A display device according to an embodiment of the present invention includes a backlight assembly and a display panel. The backlight assembly may include a light source assembly, a substrate, and a transflective member. The light source assembly emits first light with first brightness uniformity. The substrate is arranged above the light source assembly, and is used to change the trajectory of the first light and to emit second light with a second brightness uniformity, which is more uniform than the first brightness uniformity. The transflective member is disposed on or above the substrate so as to emit third light having a third luminance uniformity that is improved compared to the second luminance uniformity by reflecting a portion of the second light. The display panel displays images using the third light of the backlight assembly.

According to the present invention, the size, weight and brightness uniformity of the backlight and display device are improved.

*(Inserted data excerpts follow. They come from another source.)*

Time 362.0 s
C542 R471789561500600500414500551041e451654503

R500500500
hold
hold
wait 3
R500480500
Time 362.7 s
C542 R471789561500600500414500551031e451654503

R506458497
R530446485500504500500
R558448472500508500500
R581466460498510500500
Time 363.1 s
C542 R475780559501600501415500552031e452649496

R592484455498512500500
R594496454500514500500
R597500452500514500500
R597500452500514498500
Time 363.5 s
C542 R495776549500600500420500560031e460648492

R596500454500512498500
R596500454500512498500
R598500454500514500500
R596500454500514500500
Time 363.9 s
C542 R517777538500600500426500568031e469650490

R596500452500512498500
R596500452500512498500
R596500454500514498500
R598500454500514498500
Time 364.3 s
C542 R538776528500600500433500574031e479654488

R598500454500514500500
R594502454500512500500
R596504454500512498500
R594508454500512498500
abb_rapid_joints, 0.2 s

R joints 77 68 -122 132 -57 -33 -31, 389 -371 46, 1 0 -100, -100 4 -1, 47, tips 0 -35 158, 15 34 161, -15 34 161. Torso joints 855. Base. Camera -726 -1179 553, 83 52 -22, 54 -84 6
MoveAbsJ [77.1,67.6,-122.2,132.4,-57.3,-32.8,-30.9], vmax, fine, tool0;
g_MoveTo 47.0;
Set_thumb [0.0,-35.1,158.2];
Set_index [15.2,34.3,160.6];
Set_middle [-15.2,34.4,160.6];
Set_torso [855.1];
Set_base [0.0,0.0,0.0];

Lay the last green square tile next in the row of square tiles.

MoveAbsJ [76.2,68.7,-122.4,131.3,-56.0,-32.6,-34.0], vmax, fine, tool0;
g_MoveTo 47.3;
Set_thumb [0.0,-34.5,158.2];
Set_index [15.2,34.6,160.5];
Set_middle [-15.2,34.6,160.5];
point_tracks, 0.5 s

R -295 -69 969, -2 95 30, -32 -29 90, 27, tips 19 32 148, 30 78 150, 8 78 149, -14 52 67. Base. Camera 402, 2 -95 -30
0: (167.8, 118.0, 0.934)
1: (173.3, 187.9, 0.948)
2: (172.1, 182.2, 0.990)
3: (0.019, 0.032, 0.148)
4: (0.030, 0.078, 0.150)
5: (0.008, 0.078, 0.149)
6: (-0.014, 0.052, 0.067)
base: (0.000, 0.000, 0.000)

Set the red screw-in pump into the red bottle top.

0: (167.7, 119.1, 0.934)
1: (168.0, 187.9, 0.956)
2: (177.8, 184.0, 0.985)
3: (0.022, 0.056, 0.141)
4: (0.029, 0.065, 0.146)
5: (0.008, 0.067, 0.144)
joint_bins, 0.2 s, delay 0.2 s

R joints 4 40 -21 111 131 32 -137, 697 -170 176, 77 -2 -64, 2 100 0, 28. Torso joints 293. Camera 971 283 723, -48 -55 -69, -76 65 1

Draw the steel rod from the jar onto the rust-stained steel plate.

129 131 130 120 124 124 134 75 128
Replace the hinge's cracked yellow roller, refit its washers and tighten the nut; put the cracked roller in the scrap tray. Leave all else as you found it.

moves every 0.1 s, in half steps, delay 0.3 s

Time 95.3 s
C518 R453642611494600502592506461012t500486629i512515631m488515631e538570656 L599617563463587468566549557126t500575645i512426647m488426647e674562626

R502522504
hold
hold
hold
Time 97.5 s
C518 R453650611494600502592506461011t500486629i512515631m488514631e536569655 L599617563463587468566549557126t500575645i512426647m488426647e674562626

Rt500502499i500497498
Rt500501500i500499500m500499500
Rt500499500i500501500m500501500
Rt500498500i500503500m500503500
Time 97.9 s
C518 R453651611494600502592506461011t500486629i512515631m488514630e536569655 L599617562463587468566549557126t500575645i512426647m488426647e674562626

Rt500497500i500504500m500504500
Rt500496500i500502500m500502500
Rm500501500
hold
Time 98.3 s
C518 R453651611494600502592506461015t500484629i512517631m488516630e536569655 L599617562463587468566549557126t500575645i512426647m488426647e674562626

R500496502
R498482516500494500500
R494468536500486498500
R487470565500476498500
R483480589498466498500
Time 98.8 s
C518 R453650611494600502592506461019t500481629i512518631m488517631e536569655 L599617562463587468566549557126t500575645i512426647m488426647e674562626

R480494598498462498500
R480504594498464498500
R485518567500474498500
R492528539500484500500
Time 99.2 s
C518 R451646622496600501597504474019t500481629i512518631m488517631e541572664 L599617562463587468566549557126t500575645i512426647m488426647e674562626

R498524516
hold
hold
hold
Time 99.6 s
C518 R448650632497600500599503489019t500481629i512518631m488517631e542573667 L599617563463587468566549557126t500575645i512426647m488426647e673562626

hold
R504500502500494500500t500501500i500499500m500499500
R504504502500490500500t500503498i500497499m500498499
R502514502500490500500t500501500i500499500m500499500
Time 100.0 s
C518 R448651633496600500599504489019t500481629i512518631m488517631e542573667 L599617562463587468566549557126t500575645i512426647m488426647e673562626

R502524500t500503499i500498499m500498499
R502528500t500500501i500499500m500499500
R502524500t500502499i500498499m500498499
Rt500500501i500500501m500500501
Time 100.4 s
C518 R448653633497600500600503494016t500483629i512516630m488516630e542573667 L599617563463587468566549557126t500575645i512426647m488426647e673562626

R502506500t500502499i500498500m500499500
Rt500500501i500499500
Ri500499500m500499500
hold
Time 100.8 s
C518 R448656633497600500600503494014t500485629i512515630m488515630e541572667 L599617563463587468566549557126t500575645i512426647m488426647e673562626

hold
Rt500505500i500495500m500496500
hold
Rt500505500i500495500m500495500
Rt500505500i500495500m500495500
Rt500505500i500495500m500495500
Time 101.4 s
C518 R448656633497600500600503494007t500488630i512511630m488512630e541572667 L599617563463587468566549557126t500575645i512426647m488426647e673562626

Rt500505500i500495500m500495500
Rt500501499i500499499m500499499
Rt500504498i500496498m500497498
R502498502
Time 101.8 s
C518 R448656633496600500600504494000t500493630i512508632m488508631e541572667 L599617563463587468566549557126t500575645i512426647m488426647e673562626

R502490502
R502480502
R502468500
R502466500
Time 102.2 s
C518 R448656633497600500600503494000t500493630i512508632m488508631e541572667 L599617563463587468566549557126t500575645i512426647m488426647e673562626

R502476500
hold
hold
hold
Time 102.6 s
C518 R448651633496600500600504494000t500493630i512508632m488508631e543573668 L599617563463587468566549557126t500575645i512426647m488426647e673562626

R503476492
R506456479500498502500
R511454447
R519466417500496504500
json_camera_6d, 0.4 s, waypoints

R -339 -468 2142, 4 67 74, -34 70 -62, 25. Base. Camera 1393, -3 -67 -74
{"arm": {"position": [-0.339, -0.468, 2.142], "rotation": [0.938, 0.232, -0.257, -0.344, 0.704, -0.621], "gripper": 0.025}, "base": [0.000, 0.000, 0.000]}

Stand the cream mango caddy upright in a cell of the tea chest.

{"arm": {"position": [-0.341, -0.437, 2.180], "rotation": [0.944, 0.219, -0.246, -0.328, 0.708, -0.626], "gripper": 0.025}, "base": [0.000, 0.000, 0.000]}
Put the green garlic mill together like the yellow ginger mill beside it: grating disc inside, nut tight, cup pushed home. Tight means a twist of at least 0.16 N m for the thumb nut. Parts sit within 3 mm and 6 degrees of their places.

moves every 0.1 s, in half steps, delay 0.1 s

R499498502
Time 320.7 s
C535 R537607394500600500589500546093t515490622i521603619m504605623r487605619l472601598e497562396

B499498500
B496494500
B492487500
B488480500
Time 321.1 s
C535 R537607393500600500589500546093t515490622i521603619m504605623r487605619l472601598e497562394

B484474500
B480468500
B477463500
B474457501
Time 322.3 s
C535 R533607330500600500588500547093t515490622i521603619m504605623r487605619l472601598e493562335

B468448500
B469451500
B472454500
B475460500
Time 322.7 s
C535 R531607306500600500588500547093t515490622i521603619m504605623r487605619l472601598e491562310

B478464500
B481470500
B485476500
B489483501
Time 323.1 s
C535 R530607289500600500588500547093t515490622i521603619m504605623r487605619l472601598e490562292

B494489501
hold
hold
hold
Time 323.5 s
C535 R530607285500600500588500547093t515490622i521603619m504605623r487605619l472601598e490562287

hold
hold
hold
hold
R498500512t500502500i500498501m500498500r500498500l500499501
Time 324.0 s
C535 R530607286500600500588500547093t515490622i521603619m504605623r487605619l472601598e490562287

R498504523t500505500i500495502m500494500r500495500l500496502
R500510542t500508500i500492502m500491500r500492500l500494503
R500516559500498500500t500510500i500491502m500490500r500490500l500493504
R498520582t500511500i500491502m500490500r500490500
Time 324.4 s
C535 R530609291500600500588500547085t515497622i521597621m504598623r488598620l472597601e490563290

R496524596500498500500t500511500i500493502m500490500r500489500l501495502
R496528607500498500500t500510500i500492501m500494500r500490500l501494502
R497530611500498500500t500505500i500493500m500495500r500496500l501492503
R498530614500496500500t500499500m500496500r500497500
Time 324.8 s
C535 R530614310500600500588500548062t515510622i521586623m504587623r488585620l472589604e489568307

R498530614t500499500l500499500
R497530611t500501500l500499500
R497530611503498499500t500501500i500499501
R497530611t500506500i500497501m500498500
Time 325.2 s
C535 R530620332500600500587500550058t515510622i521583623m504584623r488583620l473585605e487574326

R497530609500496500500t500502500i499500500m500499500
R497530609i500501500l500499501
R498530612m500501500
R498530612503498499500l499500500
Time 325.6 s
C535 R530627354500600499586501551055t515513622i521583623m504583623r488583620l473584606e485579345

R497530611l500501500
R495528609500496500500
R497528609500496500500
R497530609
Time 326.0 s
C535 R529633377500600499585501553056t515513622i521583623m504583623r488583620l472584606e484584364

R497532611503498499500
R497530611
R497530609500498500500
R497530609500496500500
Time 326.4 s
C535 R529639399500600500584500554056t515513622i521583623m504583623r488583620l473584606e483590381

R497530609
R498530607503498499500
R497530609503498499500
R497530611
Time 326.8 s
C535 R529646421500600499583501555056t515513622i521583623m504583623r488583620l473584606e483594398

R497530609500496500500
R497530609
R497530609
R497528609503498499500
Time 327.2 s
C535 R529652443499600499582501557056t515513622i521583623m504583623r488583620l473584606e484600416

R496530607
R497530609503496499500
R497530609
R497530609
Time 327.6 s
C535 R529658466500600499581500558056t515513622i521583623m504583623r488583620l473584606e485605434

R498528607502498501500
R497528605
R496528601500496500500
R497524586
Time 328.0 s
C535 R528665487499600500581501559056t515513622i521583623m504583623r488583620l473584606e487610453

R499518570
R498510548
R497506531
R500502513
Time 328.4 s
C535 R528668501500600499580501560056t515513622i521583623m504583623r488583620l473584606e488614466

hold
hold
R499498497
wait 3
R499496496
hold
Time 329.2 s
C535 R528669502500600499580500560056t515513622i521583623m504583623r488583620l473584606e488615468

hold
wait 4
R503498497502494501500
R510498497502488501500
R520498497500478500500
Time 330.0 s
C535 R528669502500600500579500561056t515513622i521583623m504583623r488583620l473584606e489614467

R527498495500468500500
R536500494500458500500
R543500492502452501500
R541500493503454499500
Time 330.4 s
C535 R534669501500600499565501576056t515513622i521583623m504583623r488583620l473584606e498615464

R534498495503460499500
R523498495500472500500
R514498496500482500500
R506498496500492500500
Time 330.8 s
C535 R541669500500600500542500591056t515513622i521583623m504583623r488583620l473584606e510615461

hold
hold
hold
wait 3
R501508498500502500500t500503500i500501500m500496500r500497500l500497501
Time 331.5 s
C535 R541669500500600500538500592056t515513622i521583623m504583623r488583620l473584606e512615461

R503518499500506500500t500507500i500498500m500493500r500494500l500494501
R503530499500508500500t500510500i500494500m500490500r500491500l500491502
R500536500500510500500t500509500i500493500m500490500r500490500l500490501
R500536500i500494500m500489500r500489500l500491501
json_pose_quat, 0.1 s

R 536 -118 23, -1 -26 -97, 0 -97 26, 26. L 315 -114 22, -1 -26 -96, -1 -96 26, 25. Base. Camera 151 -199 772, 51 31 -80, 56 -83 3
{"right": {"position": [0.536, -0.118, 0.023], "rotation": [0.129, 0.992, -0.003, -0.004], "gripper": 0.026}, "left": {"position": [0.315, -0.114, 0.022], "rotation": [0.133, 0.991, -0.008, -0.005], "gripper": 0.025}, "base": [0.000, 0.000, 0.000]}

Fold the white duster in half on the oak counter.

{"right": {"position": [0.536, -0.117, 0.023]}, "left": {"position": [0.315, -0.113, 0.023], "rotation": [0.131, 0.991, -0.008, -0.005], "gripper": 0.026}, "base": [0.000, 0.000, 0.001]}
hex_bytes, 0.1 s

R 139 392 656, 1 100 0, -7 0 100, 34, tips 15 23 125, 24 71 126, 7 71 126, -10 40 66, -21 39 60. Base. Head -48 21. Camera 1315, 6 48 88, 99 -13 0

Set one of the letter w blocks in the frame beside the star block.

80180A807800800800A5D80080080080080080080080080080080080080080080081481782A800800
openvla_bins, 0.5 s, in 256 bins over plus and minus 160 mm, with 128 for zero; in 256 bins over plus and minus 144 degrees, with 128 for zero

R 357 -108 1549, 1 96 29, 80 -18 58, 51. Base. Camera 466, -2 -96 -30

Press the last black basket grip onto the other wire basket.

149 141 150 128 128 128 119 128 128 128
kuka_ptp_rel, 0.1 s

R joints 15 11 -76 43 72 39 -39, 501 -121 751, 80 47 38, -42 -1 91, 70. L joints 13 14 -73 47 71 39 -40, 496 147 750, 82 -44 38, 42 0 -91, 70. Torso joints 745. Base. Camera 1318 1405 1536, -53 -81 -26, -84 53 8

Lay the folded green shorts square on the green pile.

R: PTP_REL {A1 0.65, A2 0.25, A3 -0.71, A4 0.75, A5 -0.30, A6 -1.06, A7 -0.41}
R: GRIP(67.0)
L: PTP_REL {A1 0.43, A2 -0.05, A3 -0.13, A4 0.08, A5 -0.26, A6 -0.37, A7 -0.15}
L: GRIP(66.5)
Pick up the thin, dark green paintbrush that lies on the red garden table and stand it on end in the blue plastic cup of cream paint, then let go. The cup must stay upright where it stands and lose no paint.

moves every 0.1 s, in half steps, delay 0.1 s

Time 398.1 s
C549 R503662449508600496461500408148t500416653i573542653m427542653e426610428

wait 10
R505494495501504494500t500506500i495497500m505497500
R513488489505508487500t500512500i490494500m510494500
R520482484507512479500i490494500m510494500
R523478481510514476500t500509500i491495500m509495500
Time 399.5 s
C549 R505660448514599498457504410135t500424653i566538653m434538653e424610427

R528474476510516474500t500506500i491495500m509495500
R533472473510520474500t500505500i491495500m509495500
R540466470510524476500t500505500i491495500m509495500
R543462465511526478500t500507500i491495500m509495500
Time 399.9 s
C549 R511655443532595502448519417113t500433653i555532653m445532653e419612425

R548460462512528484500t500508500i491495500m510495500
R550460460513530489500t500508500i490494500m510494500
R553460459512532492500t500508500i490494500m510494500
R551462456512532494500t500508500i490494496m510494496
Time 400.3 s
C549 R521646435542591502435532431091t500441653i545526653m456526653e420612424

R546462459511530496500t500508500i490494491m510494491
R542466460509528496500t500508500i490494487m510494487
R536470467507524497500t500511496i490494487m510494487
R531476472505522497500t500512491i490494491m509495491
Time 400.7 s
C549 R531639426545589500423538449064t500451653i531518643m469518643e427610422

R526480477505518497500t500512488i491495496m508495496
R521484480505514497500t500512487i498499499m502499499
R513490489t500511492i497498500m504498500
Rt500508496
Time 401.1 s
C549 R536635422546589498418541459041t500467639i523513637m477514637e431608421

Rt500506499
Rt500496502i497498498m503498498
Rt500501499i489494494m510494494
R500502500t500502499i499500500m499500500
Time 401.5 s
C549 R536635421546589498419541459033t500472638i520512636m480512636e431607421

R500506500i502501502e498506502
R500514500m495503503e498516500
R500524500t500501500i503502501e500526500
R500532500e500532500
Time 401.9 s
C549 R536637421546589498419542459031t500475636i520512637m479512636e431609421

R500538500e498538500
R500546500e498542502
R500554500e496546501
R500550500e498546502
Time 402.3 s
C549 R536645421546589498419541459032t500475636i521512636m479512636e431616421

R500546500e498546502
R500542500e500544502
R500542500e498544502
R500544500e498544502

The scope of the invention is defined by the claims, which are incorporated into this section by reference. Those skilled in the art will more fully understand embodiments of the invention and the realization of additional advantages thereof from the following detailed description of one or more embodiments. Reference will now be made to the accompanying drawings which will first be briefly described.

Description of drawings

1 is an exemplary diagram of a backlight assembly according to a first embodiment of the present invention;

Fig. 2 is the luminance uniformity curve of the luminance between the light source and the substrate of Fig. 1;

3 is an exemplary diagram of a backlight assembly according to a second embodiment of the present invention;

4 is an exemplary diagram of a backlight assembly according to a third embodiment of the present invention;

Fig. 5 is a graph of brightness uniformity of the light guide lens of Fig. 4;

6 is an exemplary diagram of a backlight assembly according to a fourth embodiment of the present invention;

Fig. 7 is an enlarged view of part "A" in Fig. 1 according to a fifth embodiment of the present invention;

8 is an exemplary diagram of a backlight assembly according to a sixth embodiment of the present invention;

9 is an exemplary diagram of a backlight assembly according to a seventh embodiment of the present invention;

10 is an exemplary diagram of a backlight assembly according to an eighth embodiment of the present invention;

11 is an exemplary diagram of a backlight assembly according to a ninth embodiment of the present invention;

12 is a graph showing brightness uniformity curves of backlight assemblies with different distances between the reflector and the optical member when there is no transflective member according to the ninth embodiment of the present invention;

Figure 13 is a plan view of brightness uniformity on the optical member of Figure 12;

14 is a graph showing brightness uniformity curves of backlight assemblies with different distances between the reflector and the optical member when there is a transflective member according to the ninth embodiment of the present invention;

Figure 15 is a plan view of brightness uniformity on the optical member of Figure 14;

FIG. 16 is an exemplary diagram of a backlight assembly according to a tenth embodiment of the present invention.

Detailed ways

Example 1

FIG. 1 is an exemplary diagram of a backlight assembly according to a first embodiment of the present invention. The backlight assembly 400 includes a light source assembly 100 , a substrate 200 and a transflective member 300 . The light source assembly 100 is disposed under both the substrate 200 and the transflective member 300 for providing the first light 110 to the substrate 200 and the transflective member 300 . The light source assembly 100 includes a light source 120 for providing the first light 110 . Throughout embodiments of the present invention, the light source 120 may be, but is not limited to, a light emitting diode LED emitting white light or colored light, such as red, green and blue light. In order to mix the first light on the upper portion of the substrate 200 , the light source 120 may be inclined with respect to the surface of the substrate 200 .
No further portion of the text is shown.